11 OCTOBER 1997, Page 44

Here's to you, Mrs Robinson

C. D. C. Armstrong

THE WOMAN WHO TOOK POWER IN THE PARK by Lorna Siggins Mainstream, £14.99, pp. 240 Mary Robinson has recently resigned as President of Ireland in order to become the United Nations High Commissioner for Human Rights. As the first woman to have held the office of Irish President she has come to symbolise the deep changes in Irish public life and social attitudes which have transformed the Republic over the last decade or so. The Celtic Sweden could have had no more fitting head of state than this radical barrister and sometime Irish Labour Party Senator.

The Woman Who Took Power in the Park is, to date, the second biography of the President. The title may need some elucidation (for non-Irish readers at least). 'The Park' is Phoenix Park in Dublin, where the official residence of the President is situated (in happier days it was home to the Lord Lieutenant of Ireland). And Mrs Robinson did not, as the title might seem to imply, attain office after a coup d'etat. She was directly elected some seven years ago, although Lorna Siggins fails to mention that she was not quite the first choice of her people: polling 82,000 fewer first preference votes than her Fianna Fail rival, the late Brian Lenihan, she was elected by second preference votes transferred from the Fine Gael candidate.

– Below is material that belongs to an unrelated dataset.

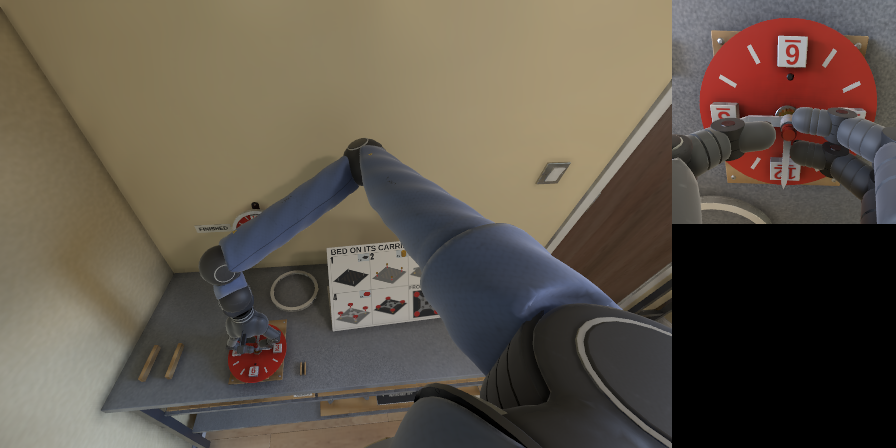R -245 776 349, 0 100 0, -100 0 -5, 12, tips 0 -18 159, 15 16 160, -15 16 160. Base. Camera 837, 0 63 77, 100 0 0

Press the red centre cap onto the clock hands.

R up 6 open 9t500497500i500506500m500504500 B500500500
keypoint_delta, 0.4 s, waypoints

Miss Siggins, an Irish Times journalist, is not quite at home in the worlds of politics and the law with which this book must inevitably deal. Her description of Fine Gael as 'right of centre' would not be shared by all members of that party. Nor was Eamon de Valera the 'architect' of the Irish Republic: the Republic was proclaimed by de Valera's opponent John A. Costello. She consistently appends an unnecessary `e' to the surname of the jurisprudentialist H. L. A. Hart. Her carelessness extends to the career of her subject. Writing of Robinson in 1966, she refers to her as a barrister; Robinson was not called to the bar until the following year.

Worse than the carelessness is the padding. The reader hardly needs her potted histories of the Great Famine or feminism. At those points in Robinson's career when deeper analysis is called for, the reader is disappointed. We are not told, for example, precisely what the Fian- na Fail minister Padraig Flynn meant when, in the course of the presidential election, he referred to Mrs Robinson's 'new interest in the family', nor are we told why this remark, which some regard as the turning-point of the campaign, aroused such controversy.

This omission is in fact typical of the author's largely uncritical treatment of Mrs Robinson (though we should be grateful at least that the undistinguished prose is not too gushing). It is no surprise, therefore, that Siggins fails to draw attention to a disturbing feature of Robinson's character: her inconsistency. In her public utterances Robinson has shown a remarkable talent for adapting her views to suit the occasion. In 1971 she told an interviewer for a Catholic magazine that she accepted Humanae Vitae (the papal encyclical of 1968 forbidding artificial contraception), when she was at about that time a co- sponsor of a bill to legalise the sale of contraceptives. Again, during the presiden- tial election campaign she told one news- paper that she supported the right to life of the unborn, 'as guaranteed by the constitu- tion', when seven years before she had opposed the constitutional amendment which enshrined that right. Later on in the campaign she demanded an apology when a Fianna Fail parliamentarian described her as 'pro-divorce, pro-contraception, and pro-abortion', apparently forgetting that her support for the first two issues was well-documented. That episode is not mentioned in this biography.

Mrs Robinson's reputation for sympathy with the Unionists of Ulster seems to rest on somewhat shaky foundations. It is true that she resigned from the Irish Labour party in protest at the Anglo-Irish Agree- ment, but she had previously been an opponent of internment in Northern Ireland. Her frequent trips across the border after her election outraged many Unionists, who saw these visits as giving physical expression to the Irish constitu- tion's claim to sovereignty over Northern Ireland. She declined to apologise for shak- ing hands with Gerry Adams in 1993 — over a year before the first IRA ceasefire — though she later expressed regret for having shaken hands with General Pinochet on a visit to Chile. In York last year she made wild allegations against the RUC, strange conduct for a head of state visiting a friendly neighbour.

It is hard to see what legacy she has left her own country. Certainly she has come to symbolise changes in Irish society, but these changes would have come about even without her election. Her presidency has been more a matter of style than of sub- stance. The constitutional position of the office has remained unaltered, and she failed to use her constitutional powers to their full extent. Unlike one of her prede- cessors, the late Cearbhall 0.'Dalaigh, she never once referred any legislation to the Supreme Court. When Charles Haughey refused to allow her to visit London to give the Dimbleby Lecture, she gave in without a fight, although before her election she had boasted that in office she would tell Haughey to 'back off. What her presidency has revealed is the triumph of image over reality. Advocates of a British republic say that Mrs Robinson is the sort of president we should have. The one abiding message of this book is that we are better off as we are.